Услышав его гулкие удары, монахи пали духом и стали читать отходную, а Авель, сидевший в одиночестве за столом, рассердился:
— Хамы, пообедать не дадут!
— Господин Авель! — прибежали за ним привратники. — Ворота наши уж прогибаются, что делать?
— Лейте на наглецов смолу, — приказал Авель, догладывая ножку.
Через малое время они примчались опять:
— Смола кончилась!
— Проклятье! — чертыхался Авель. — Только за окунька взялся! Лейте на них кипяток, а мне дайте сметаны, сметаны мне дайте!
Наконец ворота затрещали, готовые рухнуть. Авель встал, с сожалением оглядывая опустошенный стол. Остатки монахи поспешили припрятать, чтобы не отвлекать доблестного защитника.
Авель выдвинул запирающий ворота брус, внезапно распахнул створу. Лоб тарана, не встретив помехи, далеко въехал в арку ворот. Ухватившись за него, Авель выдернул весь ствол и вышел с ним из ворот. Испанские мастера показали пятки, а остатки тарана Авель сжег перед воротами на костре.

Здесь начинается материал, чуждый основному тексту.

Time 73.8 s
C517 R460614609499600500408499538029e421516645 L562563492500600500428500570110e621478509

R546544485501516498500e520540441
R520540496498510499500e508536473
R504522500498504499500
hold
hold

Когда он вернулся к святому Герману, монахи, кто со сковородкой, кто с кастрюлькой, приплясывали вокруг него и пели:
Он сражается без правил,
Но в любом сраженье прав.
Раньше был он кроткий Авель,
А теперь он Голиаф!
Гоццелин смеялся от души, когда ему рассказывали о подвигах его «племянника».

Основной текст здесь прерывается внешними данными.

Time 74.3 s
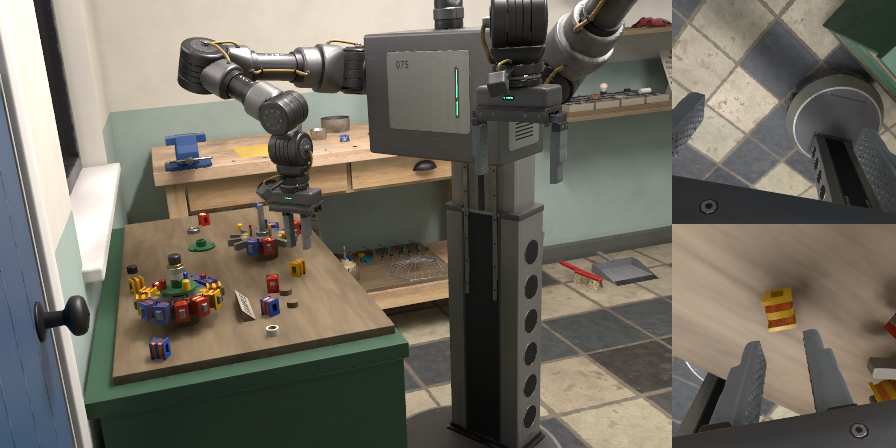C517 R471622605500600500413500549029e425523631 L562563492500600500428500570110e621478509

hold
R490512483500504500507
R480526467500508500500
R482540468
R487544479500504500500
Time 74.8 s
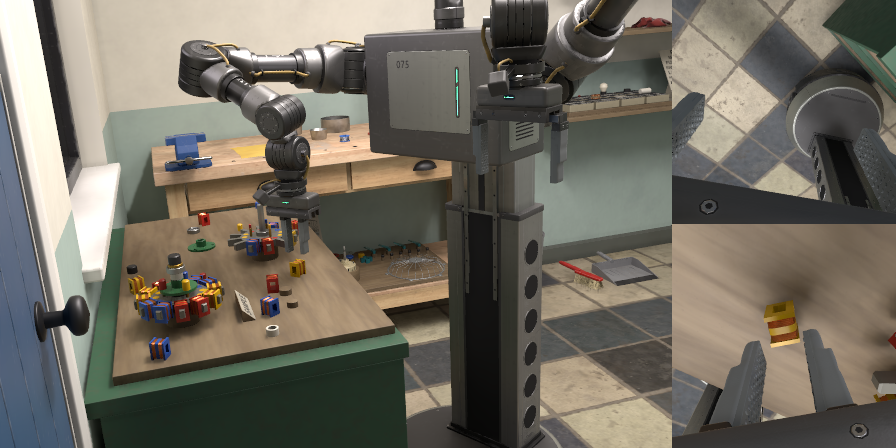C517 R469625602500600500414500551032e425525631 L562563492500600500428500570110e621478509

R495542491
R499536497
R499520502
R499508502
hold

Вдруг доложили — кто-то его спрашивает, кто — не поймешь. Ввели человека в остатках прежде роскошной шубы, худого настолько, что обтянутая кожей желтая голова качалась в облезлом воротнике. Гоццелин еле узнал его — Юдик, управляющий принцессы!
— Просят… — шевелил он губами. — Помирают они…
Еще в начале осады принцесса, по совету Гоццелина, покинула фамильный дворец, слишком близко от которого теперь шли бои. Нетопленный и отсыревший, он дал пристанище табору беженцев из захваченных врагом предместий.
Гоццелин, ведомый под руки своими серафимами, отыскал ветхий домишко в глубине Острова. Миновал закопченные коридоры, загроможденные мебелью, и оказался в низкой и душной комнате с заметным запахом тления. На куче подушек возвышалась птичья головка с запавшим ртом и приставленным к макушке роскошным париком.
— Гугон! — позвала умирающая. — Подойди, Гугон.
— Я не Гугон, — приблизился архиепископ, — я Гоццелин.
— Все равно… Пусть придет Конрад.
«Зовет покойников!» — подумал Гоццелин. Он позвонил в колокольчик, и юные послушники внесли приготовленные святые дары. Приживалки хныкали за дверьми.
— Гугон, не уходи… — сказала принцесса, когда архиепископ приказал святые дары унести.
— Я не Гугон, светлейшая, — как можно мягче возразил он.
— Все равно… Последи, все ли вышли.
Гоццелин повиновался. За долгую церковную жизнь сколько пришлось ему выслушать предсмертных исповедей, и каких! А ведь Аделаида — родная дочь Людовика Благочестивого, значит уходит навек последняя прямая внучка Карла Великого!
— Гоццелин или кто ты есть… Посмотри, что у меня на столе?